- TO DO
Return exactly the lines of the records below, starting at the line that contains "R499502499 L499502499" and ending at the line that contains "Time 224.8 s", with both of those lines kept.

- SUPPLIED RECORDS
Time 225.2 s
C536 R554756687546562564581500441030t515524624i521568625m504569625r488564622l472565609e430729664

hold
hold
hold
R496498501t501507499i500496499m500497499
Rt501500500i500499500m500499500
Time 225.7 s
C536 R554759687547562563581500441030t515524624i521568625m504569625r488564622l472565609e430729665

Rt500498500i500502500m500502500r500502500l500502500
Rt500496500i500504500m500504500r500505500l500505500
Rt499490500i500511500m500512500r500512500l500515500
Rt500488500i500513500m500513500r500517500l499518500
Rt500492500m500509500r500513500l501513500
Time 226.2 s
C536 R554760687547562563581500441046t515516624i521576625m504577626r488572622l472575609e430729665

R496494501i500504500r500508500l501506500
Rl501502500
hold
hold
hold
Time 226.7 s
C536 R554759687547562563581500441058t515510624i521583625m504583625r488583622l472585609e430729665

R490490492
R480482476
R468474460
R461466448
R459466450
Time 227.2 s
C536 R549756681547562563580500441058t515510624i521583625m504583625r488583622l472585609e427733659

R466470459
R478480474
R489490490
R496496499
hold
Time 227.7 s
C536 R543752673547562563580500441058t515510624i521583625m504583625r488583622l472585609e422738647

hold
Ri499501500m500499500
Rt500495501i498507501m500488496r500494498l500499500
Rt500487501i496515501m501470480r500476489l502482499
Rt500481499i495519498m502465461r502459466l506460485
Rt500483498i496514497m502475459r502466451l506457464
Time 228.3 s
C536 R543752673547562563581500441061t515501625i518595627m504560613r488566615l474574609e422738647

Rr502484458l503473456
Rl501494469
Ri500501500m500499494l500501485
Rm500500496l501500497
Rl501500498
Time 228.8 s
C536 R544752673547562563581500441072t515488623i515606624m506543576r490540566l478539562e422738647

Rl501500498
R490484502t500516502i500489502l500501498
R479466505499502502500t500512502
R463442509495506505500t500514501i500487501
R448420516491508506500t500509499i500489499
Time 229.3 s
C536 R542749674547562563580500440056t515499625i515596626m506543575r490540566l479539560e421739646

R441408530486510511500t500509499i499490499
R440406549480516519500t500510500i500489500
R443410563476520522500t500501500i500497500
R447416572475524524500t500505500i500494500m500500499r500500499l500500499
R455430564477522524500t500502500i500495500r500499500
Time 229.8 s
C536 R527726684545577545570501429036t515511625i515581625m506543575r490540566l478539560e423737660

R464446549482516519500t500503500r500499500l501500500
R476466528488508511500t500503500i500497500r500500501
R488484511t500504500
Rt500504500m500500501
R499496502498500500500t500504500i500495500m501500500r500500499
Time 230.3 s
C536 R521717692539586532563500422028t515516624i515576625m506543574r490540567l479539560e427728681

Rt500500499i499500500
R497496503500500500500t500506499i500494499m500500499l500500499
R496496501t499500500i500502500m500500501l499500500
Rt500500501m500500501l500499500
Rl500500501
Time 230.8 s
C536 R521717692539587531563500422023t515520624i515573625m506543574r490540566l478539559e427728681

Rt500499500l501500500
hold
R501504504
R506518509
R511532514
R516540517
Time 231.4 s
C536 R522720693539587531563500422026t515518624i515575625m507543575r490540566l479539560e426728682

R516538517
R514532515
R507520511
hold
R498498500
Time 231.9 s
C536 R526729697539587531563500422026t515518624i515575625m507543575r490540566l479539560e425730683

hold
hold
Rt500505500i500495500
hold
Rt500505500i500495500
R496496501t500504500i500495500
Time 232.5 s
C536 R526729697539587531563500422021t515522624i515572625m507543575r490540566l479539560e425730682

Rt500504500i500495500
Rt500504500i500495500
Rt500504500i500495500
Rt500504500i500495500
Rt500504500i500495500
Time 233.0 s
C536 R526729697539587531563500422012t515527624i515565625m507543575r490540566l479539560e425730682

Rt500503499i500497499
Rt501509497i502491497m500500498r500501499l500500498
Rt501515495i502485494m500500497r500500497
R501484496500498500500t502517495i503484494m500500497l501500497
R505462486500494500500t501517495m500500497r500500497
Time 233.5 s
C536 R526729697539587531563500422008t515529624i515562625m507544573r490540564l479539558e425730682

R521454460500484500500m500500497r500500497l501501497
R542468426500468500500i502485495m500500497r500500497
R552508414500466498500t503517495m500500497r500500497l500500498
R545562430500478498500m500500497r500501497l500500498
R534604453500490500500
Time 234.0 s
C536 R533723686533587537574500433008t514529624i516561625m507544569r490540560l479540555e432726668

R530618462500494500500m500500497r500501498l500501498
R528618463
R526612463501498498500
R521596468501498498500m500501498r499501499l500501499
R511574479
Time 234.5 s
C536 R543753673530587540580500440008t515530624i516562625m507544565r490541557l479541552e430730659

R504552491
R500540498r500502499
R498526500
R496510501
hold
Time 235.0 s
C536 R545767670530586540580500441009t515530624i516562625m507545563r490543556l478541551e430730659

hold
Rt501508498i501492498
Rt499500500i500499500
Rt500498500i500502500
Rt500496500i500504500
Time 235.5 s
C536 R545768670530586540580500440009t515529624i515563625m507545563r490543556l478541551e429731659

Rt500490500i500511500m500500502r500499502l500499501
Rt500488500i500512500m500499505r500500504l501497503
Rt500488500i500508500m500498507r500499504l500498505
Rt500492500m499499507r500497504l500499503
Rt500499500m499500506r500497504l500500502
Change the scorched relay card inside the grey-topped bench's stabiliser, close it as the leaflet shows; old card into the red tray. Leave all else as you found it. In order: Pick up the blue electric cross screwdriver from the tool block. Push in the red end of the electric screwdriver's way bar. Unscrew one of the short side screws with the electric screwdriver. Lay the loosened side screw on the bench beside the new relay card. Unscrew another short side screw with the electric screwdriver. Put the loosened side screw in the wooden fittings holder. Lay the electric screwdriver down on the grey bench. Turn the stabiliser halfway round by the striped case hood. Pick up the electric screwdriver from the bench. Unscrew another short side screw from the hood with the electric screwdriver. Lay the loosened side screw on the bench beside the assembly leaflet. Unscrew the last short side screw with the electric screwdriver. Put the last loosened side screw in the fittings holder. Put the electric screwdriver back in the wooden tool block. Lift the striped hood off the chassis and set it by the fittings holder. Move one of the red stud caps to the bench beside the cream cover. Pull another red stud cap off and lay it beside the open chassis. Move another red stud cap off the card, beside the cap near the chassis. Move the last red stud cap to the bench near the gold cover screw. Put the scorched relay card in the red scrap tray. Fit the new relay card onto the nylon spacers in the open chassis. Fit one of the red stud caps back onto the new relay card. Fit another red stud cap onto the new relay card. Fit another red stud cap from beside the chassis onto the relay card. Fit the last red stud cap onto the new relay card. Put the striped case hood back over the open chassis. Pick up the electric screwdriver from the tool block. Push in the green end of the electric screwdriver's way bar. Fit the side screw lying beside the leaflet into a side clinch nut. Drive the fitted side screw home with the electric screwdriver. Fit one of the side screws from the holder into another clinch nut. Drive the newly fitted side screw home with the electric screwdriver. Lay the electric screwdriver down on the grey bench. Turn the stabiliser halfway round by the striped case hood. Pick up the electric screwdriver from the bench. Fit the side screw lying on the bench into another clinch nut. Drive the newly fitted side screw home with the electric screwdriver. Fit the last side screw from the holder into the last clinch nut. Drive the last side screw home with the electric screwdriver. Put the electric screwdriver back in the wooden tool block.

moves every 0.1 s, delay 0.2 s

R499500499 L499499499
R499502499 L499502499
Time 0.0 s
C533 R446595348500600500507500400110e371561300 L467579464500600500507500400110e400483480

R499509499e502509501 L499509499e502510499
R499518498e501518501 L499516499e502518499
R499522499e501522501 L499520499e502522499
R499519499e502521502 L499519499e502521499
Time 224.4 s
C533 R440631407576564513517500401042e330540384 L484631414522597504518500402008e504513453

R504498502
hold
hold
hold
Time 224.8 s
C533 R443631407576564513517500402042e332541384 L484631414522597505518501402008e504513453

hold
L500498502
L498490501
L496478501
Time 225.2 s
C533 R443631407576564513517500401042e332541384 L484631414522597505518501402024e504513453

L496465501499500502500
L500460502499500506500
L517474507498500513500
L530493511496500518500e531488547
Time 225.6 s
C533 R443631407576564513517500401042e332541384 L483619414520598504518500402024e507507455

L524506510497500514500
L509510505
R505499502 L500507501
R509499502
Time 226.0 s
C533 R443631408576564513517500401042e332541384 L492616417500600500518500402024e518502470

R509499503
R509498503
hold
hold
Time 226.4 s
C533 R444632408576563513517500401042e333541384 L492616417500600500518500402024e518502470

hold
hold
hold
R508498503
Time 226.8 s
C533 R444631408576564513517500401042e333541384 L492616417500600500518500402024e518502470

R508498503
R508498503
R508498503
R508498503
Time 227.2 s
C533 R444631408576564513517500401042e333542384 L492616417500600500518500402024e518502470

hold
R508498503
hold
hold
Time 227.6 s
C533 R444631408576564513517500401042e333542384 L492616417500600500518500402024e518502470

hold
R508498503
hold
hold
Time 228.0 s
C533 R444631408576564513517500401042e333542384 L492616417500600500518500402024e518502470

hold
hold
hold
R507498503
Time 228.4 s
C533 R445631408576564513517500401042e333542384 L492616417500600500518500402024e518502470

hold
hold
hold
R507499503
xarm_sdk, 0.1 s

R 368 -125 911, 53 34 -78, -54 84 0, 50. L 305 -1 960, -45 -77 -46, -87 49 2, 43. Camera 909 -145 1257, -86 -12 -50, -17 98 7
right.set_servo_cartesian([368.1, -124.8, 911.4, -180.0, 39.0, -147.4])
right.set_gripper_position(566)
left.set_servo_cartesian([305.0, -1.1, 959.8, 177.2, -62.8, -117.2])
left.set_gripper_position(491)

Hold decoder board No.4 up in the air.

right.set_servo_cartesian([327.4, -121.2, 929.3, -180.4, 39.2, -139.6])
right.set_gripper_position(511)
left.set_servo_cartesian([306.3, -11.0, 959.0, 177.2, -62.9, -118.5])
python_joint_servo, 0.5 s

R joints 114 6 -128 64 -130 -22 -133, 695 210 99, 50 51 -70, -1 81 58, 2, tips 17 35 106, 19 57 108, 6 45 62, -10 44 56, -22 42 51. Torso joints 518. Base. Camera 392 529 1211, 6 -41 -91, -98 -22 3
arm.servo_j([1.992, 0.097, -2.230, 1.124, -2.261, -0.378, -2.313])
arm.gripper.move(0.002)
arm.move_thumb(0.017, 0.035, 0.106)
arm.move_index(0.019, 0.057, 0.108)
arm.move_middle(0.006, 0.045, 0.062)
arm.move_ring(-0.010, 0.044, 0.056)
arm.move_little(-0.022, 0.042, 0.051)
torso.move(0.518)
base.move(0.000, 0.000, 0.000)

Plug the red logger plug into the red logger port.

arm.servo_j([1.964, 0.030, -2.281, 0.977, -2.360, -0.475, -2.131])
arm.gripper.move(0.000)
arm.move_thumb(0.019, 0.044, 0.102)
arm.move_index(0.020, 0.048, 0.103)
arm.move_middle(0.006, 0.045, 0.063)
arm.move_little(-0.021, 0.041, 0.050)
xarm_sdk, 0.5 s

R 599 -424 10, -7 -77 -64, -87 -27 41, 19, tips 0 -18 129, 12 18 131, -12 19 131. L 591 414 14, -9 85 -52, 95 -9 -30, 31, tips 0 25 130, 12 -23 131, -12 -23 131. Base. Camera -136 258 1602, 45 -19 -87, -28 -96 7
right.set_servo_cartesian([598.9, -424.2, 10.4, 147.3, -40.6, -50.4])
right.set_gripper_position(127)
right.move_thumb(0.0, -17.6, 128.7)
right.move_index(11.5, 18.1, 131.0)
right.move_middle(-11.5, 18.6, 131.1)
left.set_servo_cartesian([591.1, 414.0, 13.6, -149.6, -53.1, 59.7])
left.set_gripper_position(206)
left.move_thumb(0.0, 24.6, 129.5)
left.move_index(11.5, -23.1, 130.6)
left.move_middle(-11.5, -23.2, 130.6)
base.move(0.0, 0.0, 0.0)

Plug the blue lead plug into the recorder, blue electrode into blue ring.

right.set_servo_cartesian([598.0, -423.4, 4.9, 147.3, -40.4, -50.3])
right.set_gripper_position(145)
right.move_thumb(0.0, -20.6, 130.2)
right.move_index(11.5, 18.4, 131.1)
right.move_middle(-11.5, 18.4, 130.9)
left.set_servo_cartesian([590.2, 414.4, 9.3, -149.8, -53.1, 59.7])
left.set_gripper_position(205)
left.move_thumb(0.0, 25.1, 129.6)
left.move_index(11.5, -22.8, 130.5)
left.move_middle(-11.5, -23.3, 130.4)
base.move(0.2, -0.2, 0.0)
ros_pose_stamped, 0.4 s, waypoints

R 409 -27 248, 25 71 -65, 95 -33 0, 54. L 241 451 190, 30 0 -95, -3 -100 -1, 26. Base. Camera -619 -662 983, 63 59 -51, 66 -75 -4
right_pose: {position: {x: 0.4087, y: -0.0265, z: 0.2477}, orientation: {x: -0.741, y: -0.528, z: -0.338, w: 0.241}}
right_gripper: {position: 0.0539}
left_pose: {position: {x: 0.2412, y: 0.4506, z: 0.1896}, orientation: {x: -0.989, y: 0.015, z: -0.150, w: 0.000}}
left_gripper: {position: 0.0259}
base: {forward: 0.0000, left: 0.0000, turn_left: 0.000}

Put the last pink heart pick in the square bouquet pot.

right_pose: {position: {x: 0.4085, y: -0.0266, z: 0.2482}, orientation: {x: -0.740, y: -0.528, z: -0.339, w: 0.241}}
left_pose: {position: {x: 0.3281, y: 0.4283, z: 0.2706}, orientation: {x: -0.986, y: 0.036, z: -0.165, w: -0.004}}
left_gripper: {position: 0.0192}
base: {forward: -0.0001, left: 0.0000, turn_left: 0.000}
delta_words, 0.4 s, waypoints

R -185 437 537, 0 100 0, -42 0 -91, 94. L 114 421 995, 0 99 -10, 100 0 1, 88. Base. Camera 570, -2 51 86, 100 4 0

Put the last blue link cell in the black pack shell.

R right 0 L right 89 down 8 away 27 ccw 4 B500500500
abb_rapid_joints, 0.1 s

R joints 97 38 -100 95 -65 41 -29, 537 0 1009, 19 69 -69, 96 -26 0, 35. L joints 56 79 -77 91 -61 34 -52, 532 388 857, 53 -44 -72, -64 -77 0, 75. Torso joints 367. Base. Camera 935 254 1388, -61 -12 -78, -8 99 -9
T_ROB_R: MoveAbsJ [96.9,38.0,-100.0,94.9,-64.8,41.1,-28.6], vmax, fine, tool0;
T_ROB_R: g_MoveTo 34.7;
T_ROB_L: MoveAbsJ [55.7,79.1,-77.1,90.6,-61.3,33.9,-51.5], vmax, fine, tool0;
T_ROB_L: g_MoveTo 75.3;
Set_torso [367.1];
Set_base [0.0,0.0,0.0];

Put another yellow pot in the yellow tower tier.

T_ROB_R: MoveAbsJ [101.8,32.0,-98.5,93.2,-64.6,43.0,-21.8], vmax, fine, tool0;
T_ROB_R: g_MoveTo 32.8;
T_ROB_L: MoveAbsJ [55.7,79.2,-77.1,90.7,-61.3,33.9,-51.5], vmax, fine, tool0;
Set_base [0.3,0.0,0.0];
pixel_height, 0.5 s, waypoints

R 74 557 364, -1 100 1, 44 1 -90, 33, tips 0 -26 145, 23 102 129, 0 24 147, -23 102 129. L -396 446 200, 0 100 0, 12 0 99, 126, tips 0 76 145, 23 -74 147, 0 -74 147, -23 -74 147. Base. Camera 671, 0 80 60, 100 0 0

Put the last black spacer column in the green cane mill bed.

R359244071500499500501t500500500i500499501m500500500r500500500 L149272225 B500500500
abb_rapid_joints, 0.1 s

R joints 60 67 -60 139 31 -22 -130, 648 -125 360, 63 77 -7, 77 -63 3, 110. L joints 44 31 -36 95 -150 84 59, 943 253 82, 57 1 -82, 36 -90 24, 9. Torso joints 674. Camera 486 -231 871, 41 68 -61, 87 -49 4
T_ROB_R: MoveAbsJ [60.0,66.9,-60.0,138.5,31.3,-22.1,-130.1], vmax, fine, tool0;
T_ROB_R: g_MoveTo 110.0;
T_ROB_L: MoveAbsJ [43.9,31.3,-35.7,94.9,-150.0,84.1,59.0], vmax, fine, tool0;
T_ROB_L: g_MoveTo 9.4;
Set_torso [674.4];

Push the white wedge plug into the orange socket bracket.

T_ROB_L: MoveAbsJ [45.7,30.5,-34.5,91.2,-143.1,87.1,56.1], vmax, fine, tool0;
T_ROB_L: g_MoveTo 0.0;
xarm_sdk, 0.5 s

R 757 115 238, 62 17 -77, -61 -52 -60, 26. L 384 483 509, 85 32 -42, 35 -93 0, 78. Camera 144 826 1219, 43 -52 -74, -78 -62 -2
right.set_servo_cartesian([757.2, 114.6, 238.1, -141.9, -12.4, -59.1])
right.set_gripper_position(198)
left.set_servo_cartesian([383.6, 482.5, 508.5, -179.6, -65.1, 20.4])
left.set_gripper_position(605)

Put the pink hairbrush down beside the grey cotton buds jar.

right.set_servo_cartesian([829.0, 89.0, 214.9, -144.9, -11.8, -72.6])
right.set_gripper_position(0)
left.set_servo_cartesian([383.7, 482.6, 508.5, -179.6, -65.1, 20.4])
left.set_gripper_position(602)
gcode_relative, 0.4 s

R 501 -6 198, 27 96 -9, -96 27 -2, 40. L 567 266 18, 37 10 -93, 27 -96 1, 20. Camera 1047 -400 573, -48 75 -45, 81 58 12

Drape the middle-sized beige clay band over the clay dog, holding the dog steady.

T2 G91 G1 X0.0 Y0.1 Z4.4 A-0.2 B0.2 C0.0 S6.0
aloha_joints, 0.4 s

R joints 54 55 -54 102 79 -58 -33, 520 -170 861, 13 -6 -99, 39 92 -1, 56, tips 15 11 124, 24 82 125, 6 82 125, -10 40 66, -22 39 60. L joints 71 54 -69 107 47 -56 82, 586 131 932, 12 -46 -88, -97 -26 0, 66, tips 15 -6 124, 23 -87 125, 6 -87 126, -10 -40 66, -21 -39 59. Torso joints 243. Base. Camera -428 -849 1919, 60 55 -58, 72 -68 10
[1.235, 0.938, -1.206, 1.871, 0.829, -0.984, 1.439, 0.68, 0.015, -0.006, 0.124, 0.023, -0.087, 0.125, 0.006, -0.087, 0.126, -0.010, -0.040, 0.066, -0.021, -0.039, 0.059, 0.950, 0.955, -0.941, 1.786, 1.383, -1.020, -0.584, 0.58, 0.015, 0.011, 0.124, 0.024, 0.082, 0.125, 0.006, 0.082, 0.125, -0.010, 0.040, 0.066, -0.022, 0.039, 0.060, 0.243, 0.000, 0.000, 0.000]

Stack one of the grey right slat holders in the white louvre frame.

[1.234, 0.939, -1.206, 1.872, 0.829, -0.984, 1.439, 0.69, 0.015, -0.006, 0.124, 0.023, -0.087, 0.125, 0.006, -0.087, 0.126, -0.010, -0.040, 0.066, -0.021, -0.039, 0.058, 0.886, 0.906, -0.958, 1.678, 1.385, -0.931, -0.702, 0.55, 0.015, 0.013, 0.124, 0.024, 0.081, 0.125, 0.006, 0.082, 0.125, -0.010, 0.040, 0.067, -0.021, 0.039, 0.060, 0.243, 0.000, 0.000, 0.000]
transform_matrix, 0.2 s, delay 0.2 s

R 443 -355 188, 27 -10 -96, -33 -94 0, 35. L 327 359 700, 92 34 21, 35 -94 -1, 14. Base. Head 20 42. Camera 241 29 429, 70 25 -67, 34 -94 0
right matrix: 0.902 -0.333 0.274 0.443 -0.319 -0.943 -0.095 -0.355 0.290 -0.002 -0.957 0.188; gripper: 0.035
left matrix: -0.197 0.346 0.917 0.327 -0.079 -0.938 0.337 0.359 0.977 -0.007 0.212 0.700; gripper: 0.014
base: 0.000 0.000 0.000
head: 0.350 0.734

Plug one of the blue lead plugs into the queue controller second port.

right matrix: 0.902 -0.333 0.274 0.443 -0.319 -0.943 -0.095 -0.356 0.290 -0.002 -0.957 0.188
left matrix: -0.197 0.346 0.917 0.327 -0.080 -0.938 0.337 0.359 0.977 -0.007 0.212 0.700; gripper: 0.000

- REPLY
R499502499 L499502499
Time 0.0 s
C533 R446595348500600500507500400110e371561300 L467579464500600500507500400110e400483480

R499509499e502509501 L499509499e502510499
R499518498e501518501 L499516499e502518499
R499522499e501522501 L499520499e502522499
R499519499e502521502 L499519499e502521499
Time 224.4 s
C533 R440631407576564513517500401042e330540384 L484631414522597504518500402008e504513453

R504498502
hold
hold
hold
Time 224.8 s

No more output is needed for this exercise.